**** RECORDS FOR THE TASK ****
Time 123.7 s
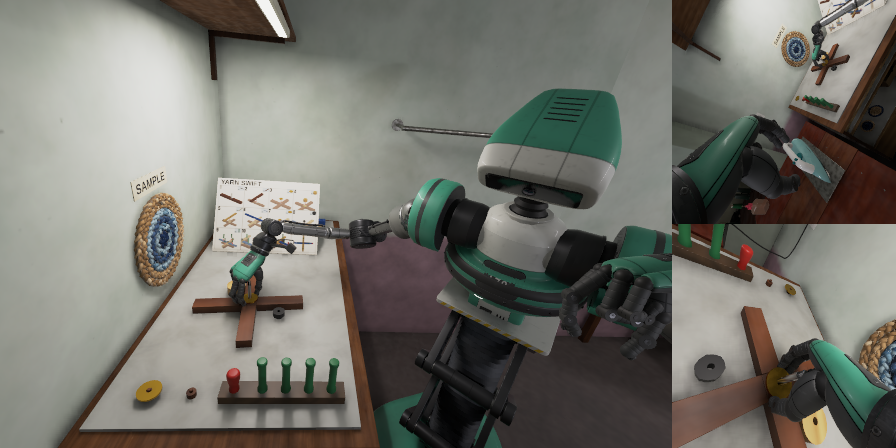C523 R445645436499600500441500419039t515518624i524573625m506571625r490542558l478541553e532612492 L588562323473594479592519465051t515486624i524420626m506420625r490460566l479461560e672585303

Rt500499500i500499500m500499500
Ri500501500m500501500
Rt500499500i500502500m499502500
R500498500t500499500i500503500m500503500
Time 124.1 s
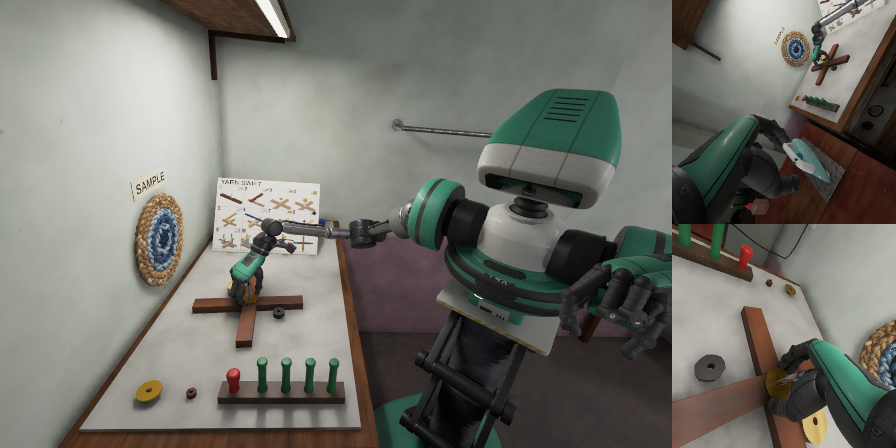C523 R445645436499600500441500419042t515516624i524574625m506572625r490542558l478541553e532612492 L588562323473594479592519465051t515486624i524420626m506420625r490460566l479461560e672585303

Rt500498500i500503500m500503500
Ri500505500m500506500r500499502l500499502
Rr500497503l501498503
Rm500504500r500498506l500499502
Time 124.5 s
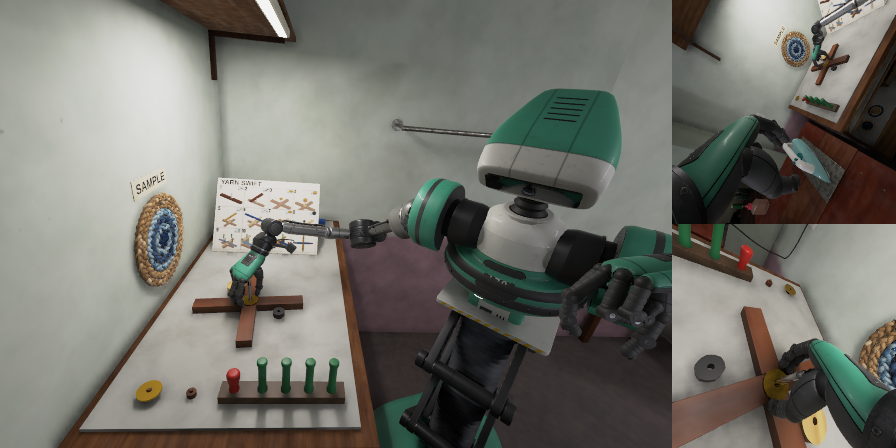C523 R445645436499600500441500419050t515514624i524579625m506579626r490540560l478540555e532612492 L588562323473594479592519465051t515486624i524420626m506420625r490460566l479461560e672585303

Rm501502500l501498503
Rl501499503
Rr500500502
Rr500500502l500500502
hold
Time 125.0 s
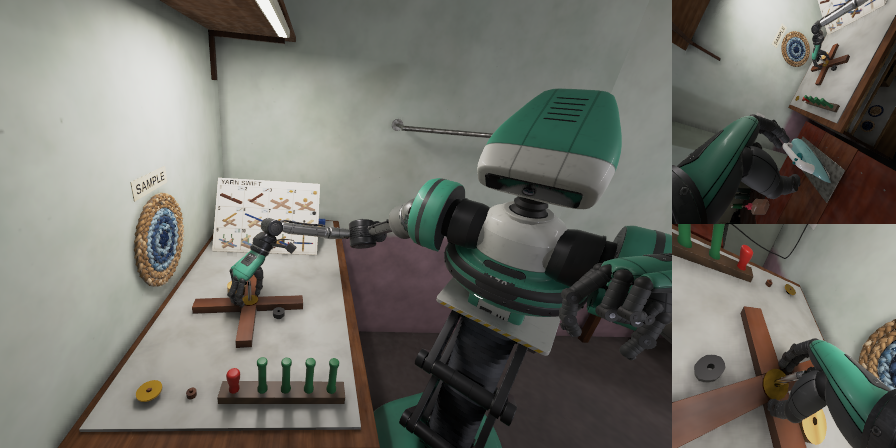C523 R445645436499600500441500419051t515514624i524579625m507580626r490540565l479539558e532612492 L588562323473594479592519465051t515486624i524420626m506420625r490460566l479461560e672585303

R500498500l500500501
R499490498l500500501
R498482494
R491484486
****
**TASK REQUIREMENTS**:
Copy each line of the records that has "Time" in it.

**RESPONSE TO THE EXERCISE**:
Time 123.7 s
Time 124.1 s
Time 124.5 s
Time 125.0 s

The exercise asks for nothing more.